Civil rights attorney Alton Maddox Jr., who represented victims of several notorious racist attacks in New York in the 1980s, has died. He was 77.
Maddox died Sunday at a Bronx nursing home, funeral director Isaiah Owens said.
Maddox represented Tawana Brawley, a black teenage girl who claimed a group of white men abducted and raped her in 1987. A grand jury ruled that Brawley’s story was a hoax, and former prosecutor Steven Pagones sued Maddox, fellow attorney C. Vernon Mason, and Rev. Al Sharpton for defamation for accusing him of participating in the alleged assault.
A jury ruled in 1998 that the three men had defamed Pagones and ordered them to pay $345,000.
Maddox also represented Cedric Sandiford, one of three black men approached and pursued by a group of white men in the Queens neighborhood of Howard Beach in 1986, and the family of Michael Griffith, who died after being hit by a car during the attack on Howard Beach.
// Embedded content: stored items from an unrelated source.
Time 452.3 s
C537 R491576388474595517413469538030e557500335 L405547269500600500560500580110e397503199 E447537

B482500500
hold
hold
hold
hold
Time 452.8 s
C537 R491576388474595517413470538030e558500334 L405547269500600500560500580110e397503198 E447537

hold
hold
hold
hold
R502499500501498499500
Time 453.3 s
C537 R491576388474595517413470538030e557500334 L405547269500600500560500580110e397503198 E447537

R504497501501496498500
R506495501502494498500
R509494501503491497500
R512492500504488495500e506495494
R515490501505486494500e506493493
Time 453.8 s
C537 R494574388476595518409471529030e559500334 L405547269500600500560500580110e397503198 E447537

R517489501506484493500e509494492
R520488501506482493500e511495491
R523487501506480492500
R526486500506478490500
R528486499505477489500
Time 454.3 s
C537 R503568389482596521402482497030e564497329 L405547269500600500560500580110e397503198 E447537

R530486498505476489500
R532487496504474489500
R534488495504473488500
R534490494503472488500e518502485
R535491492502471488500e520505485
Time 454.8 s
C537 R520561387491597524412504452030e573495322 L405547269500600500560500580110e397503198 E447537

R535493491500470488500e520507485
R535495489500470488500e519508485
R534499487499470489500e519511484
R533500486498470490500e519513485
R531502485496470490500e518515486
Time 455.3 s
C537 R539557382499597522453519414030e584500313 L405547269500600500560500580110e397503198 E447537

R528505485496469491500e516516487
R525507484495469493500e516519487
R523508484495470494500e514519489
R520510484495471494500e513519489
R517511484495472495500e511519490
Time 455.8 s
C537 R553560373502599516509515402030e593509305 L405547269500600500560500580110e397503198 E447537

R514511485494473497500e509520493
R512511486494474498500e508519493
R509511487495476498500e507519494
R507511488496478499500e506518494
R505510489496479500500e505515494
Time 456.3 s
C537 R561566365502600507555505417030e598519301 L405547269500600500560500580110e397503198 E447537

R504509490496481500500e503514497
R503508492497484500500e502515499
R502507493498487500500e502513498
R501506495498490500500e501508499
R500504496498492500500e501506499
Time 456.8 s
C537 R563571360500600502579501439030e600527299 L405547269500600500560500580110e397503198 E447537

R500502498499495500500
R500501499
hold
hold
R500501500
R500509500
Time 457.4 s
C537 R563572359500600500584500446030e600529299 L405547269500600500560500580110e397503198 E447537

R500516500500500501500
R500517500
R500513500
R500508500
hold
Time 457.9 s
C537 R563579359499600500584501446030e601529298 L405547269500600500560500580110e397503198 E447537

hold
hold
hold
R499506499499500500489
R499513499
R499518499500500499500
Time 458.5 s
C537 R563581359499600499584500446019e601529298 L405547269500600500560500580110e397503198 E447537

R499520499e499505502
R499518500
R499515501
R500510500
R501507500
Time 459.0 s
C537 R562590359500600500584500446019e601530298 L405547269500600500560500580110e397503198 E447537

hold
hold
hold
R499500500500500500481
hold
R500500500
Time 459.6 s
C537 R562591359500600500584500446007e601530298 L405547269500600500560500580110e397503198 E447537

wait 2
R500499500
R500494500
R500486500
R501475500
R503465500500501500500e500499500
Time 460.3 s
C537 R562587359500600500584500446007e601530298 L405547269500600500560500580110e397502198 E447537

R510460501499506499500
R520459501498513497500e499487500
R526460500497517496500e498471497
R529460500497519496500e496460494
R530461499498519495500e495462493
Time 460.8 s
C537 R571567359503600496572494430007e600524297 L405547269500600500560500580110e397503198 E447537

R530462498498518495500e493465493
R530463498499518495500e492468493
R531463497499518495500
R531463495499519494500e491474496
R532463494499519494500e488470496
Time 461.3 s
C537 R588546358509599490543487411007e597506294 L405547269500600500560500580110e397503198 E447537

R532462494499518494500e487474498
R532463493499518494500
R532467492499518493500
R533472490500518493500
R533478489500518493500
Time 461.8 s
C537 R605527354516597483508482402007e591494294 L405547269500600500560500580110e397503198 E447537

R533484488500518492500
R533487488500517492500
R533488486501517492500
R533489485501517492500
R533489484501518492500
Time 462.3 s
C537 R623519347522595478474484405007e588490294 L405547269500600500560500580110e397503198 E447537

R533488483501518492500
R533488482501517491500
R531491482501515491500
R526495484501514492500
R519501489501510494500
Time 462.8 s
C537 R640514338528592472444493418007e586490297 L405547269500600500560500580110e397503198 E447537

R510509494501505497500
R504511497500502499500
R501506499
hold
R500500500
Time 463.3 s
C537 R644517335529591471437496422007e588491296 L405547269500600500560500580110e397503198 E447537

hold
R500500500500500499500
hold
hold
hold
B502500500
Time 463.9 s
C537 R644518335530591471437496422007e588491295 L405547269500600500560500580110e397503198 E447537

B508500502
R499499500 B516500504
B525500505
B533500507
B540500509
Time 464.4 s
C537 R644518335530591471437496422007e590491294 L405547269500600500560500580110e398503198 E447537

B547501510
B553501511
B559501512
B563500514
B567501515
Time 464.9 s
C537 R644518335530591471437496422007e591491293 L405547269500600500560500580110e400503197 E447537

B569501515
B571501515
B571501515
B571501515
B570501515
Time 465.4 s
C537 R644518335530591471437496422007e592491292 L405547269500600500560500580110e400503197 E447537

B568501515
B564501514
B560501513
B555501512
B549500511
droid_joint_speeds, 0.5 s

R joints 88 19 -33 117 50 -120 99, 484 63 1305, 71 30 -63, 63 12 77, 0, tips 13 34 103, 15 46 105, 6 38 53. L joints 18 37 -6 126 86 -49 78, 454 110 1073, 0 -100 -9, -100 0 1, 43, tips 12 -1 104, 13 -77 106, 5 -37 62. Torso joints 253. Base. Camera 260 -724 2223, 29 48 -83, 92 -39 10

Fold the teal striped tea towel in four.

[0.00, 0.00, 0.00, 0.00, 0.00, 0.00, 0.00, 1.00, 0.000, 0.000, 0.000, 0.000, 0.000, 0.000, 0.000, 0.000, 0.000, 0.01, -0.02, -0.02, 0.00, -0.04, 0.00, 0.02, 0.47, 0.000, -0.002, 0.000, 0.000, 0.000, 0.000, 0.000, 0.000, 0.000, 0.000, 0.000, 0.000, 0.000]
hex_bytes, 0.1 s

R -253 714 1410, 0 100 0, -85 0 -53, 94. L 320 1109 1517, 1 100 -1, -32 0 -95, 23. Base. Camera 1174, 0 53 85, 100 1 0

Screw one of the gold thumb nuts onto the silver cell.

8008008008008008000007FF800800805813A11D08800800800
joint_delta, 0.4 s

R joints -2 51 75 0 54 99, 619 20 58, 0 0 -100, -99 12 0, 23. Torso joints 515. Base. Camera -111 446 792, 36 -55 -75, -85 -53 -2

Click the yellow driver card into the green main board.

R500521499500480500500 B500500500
Maddox and other attorneys working with the Howard Beach victims have called for a special prosecutor to be appointed to the case. Charles J. Hynes was appointed special prosecutor and later served as Brooklyn District Attorney.
Nine people were eventually convicted on various counts in Griffith’s death.
Maddox also represented the family of Yusuf Hawkins, a black teenager who was shot dead in 1989 in the predominantly white neighborhood of Bensonhurst, Brooklyn. Joseph Fama, who fired the shots that killed Hawkins, was convicted of second-degree murder and sentenced to approximately 32 years to life in prison. He remains in custody, according to the State Department of Corrections and Community Supervision website.
Raised in Georgia, Maddox attended Howard University and received a law degree from Boston College. He moved to New York City in the early 1980s.
Maddox’s survivors include a son, Charles. His wife Leola died in 2017.